Diane’s decision to depart from the ITV show was devastating to Jet’s legions of fans, who’d watched her transform from a fitness instructor and dance choreographer before her time on the show into an icon.

Having signed up in the first series in 1992, Diane competed alongside some of the most adored cast members including beloved bad boy Wolf and Cobra, the joker in the pack known for pulling faces at the judges.

It’s hard to overstate the show’s popularity — it was watched by around a quarter of the entire British population and was recorded in front of 7,000 foam-finger waving fans packed into the National Indoor Arena in Birmingham for every show.

Amid the craze, Diane emerged as one of the best-loved Gladiators for her incredible looks and trademark hair flicks and cartwheels between games.

But her status as a sex symbol did have its drawbacks — she became an object of envy on the show from other Gladiators because she would get disproportionate amounts of airtime.

“I remember thinking, ‘I’m so embarrassed!’” Diane says, recalling the jealous grumblings. “But Nigel [the director] said, ‘When you give what this girl can give down the camera, then you’ll get equal time’.”

If you’re moving, then they can’t go, ‘Oh, has she really got that on her bum?’

Diane Youdale

Diane says her eye-catching acrobatic flourishes weren’t attention seeking — she just didn’t feel comfortable standing still and posing for the camera.

“I thought if I just keep moving, then people can’t see all the bits,” she explains.
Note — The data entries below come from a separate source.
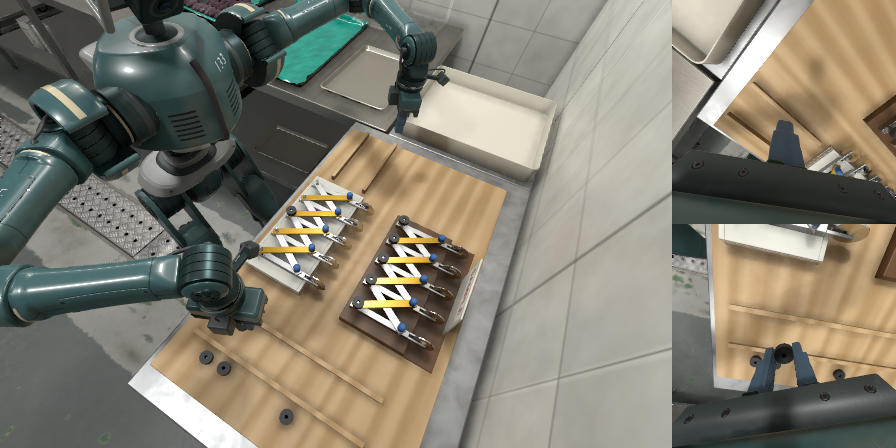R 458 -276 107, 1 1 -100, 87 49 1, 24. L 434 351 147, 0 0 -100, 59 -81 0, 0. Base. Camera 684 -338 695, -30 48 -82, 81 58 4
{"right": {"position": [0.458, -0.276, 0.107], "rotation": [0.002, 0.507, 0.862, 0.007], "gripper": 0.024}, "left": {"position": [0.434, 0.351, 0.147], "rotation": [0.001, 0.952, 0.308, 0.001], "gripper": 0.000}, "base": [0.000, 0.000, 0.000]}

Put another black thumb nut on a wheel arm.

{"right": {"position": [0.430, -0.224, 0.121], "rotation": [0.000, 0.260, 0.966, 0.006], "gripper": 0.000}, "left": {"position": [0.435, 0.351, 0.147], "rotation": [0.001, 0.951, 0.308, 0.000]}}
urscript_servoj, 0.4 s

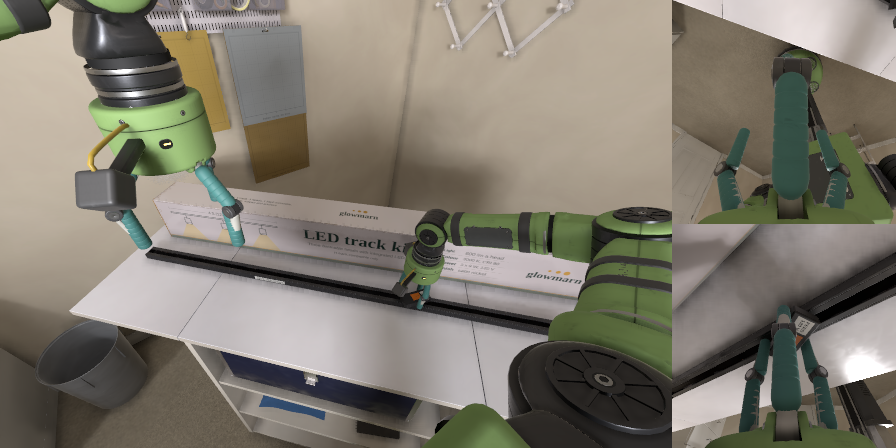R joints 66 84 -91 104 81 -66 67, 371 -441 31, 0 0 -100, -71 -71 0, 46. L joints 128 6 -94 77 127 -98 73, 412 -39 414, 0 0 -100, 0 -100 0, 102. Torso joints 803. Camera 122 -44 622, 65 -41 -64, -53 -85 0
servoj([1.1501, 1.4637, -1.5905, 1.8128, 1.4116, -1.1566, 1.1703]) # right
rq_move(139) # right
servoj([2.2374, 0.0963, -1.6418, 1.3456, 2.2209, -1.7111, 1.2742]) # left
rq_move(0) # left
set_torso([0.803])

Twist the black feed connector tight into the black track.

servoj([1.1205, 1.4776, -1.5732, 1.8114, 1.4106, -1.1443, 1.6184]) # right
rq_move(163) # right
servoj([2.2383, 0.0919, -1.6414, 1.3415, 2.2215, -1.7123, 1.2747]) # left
“If you’re moving, then they can’t go, ‘Oh, has she really got that on her bum?’”

The gruelling demands appearing in skimpy costumes on TV meant she kept a strict diet for three months before every series.

“You’re just paranoid,” she says, “Because a bit of lycra doesn’t cover much!”

Body of work

Jet was intensely scrutinised as well as idolised, her uber-athletic physique being a dramatic shift from the super-skinny look which was popular at the time.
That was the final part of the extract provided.